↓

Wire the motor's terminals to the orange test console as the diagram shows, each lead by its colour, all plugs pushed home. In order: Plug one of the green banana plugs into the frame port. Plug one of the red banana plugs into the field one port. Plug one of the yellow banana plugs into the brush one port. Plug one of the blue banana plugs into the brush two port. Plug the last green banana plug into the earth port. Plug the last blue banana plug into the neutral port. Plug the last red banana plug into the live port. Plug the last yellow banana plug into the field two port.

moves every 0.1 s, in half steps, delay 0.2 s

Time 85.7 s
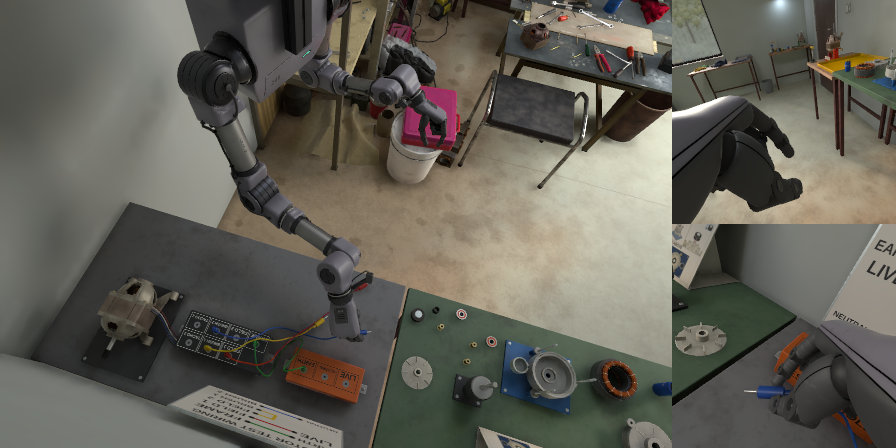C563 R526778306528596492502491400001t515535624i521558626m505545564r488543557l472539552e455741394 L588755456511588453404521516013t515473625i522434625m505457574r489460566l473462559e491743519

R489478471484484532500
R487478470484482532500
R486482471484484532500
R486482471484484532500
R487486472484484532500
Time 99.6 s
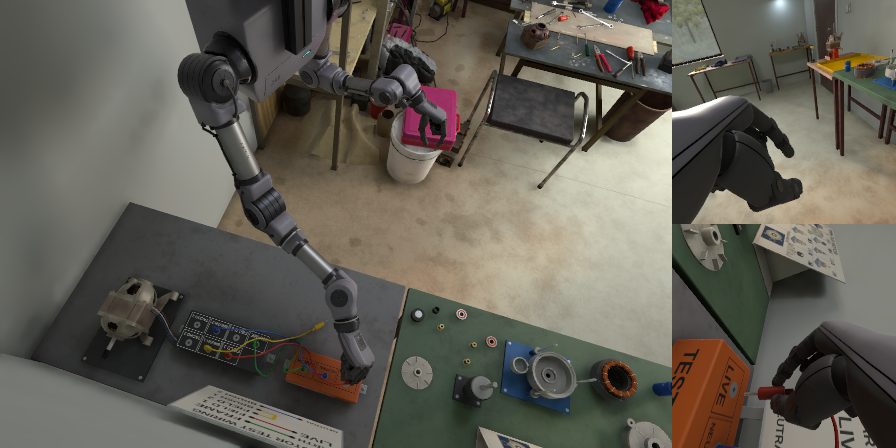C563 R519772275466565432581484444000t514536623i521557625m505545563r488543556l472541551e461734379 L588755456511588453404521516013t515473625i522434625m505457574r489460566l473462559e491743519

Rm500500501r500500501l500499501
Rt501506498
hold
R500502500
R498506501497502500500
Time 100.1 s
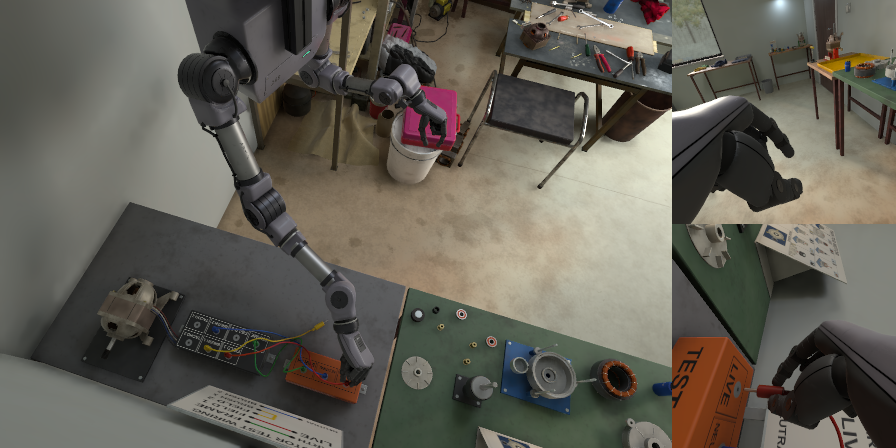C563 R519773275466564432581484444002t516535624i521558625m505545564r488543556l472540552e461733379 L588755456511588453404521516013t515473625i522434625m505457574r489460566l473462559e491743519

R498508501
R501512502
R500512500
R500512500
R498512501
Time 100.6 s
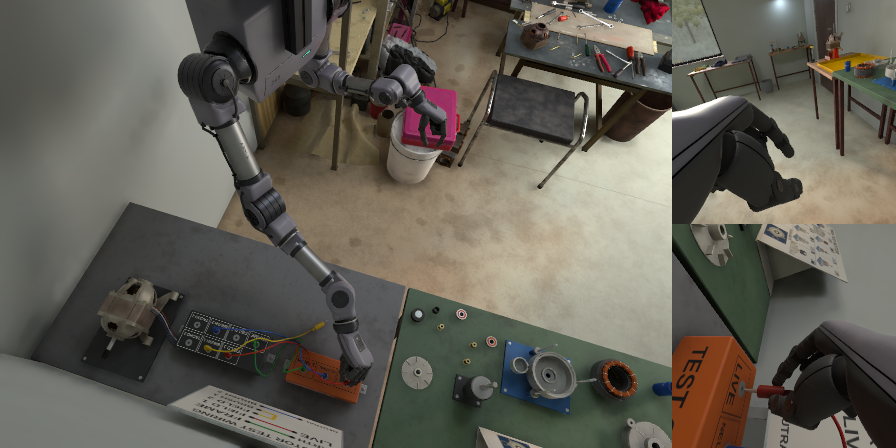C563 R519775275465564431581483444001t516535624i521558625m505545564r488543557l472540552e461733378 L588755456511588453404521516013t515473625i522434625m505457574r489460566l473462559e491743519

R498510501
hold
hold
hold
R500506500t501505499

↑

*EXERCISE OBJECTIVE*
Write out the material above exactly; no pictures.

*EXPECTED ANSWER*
Wire the motor's terminals to the orange test console as the diagram shows, each lead by its colour, all plugs pushed home. In order: Plug one of the green banana plugs into the frame port. Plug one of the red banana plugs into the field one port. Plug one of the yellow banana plugs into the brush one port. Plug one of the blue banana plugs into the brush two port. Plug the last green banana plug into the earth port. Plug the last blue banana plug into the neutral port. Plug the last red banana plug into the live port. Plug the last yellow banana plug into the field two port.

moves every 0.1 s, in half steps, delay 0.2 s

Time 85.7 s
C563 R526778306528596492502491400001t515535624i521558626m505545564r488543557l472539552e455741394 L588755456511588453404521516013t515473625i522434625m505457574r489460566l473462559e491743519

R489478471484484532500
R487478470484482532500
R486482471484484532500
R486482471484484532500
R487486472484484532500
Time 99.6 s
C563 R519772275466565432581484444000t514536623i521557625m505545563r488543556l472541551e461734379 L588755456511588453404521516013t515473625i522434625m505457574r489460566l473462559e491743519

Rm500500501r500500501l500499501
Rt501506498
hold
R500502500
R498506501497502500500
Time 100.1 s
C563 R519773275466564432581484444002t516535624i521558625m505545564r488543556l472540552e461733379 L588755456511588453404521516013t515473625i522434625m505457574r489460566l473462559e491743519

R498508501
R501512502
R500512500
R500512500
R498512501
Time 100.6 s
C563 R519775275465564431581483444001t516535624i521558625m505545564r488543557l472540552e461733378 L588755456511588453404521516013t515473625i522434625m505457574r489460566l473462559e491743519

R498510501
hold
hold
hold
R500506500t501505499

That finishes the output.